Apache2: Rewrite REQUEST_URI based on a bulk list of GET parameters in QUERY_STRING
Recently I searched for a solution to rewrite a REQUEST_URI based on GET parameters in QUERY_STRING. To make it even more complicated, I had a list of ~2000 parameters that have to be rewritten like the following:
if %{QUERY_STRING} starts with one of <parameters>:
rewrite %{REQUEST_URI} from /new/ to /old/
Honestly, it took me several hours to find a solution that was satisfying and scales well. Hopefully, this post will save time for others with the need for a similar solution.
Research and first attempt: RewriteCond %{QUERY_STRING} ...

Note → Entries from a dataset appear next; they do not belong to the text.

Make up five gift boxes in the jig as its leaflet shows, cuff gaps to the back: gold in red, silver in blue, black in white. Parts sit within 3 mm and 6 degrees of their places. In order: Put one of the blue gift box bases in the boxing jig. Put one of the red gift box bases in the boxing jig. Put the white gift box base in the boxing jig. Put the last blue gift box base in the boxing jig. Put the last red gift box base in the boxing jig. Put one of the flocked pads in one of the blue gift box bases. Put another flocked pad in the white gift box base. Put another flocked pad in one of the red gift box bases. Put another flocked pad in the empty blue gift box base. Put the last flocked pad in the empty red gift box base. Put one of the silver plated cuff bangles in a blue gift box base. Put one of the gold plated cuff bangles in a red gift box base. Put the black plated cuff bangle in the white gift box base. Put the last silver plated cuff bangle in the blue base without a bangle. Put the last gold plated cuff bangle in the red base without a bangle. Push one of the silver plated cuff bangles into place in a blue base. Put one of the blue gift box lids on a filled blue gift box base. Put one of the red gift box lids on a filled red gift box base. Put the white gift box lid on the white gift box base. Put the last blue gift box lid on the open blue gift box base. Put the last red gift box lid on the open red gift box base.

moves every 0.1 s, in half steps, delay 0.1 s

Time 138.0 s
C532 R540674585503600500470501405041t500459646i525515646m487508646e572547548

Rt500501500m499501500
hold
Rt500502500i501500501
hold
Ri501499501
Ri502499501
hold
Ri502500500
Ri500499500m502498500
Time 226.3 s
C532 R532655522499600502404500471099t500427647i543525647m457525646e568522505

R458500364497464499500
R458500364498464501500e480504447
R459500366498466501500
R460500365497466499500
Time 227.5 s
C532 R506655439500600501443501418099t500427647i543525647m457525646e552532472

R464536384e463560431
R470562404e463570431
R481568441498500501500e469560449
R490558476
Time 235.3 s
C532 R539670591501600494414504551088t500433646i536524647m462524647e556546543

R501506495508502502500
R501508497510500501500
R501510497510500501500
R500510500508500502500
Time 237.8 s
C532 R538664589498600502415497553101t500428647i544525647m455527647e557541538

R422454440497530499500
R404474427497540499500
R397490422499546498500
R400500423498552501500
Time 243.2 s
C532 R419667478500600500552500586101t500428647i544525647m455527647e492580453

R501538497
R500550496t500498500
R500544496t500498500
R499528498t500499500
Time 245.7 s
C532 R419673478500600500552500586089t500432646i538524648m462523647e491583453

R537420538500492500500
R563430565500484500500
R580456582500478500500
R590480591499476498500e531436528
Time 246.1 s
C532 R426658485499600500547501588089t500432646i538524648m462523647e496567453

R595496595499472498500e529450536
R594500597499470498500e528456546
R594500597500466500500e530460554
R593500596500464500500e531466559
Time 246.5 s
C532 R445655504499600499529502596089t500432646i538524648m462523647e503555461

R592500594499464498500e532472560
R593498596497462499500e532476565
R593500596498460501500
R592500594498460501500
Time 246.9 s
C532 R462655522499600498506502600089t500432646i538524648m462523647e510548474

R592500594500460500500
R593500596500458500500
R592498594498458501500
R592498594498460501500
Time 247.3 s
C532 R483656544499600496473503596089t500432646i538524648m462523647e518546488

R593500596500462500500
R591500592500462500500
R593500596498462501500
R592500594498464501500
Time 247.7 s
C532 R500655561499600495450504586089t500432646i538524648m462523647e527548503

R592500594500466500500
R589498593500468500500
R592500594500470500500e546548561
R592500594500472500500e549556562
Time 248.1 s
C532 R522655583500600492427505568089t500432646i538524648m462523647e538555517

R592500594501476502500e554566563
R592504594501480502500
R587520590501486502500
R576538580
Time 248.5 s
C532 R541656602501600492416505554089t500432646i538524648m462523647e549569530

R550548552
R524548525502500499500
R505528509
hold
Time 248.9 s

After reading through some documentation, particularly Manipulating the Query String, the following ideas came to my mind at first:
RewriteCond %{REQUEST_URI} ^/new/
RewriteCond %{QUERY_STRING} ^(param1)(.*)$ [OR]
RewriteCond %{QUERY_STRING} ^(param2)(.*)$ [OR]
...
RewriteCond %{QUERY_STRING} ^(paramN)(.*)$
RewriteRule /new/ /old/?%1%2 [R,L]
or instead of an own RewriteCond for each parameter:
RewriteCond %{QUERY_STRING} ^(param1|param2|...|paramN)(.*)$
There has to be something smarter ...
But with ~2000 parameters to look up, neither of the solutions seemed particularly smart. Both scale really bad and probably it's rather heavy stuff for Apache to check ~2000 conditions for every ^/new/ request.
Instead I was searching for a solution to lookup a string from a compiled list of strings. RewriteMap seemed like it might be what I was searching for. I read the Apache2 RewriteMap documentation here and here and finally found a solution that worked as expected, with one limitation. But read on ...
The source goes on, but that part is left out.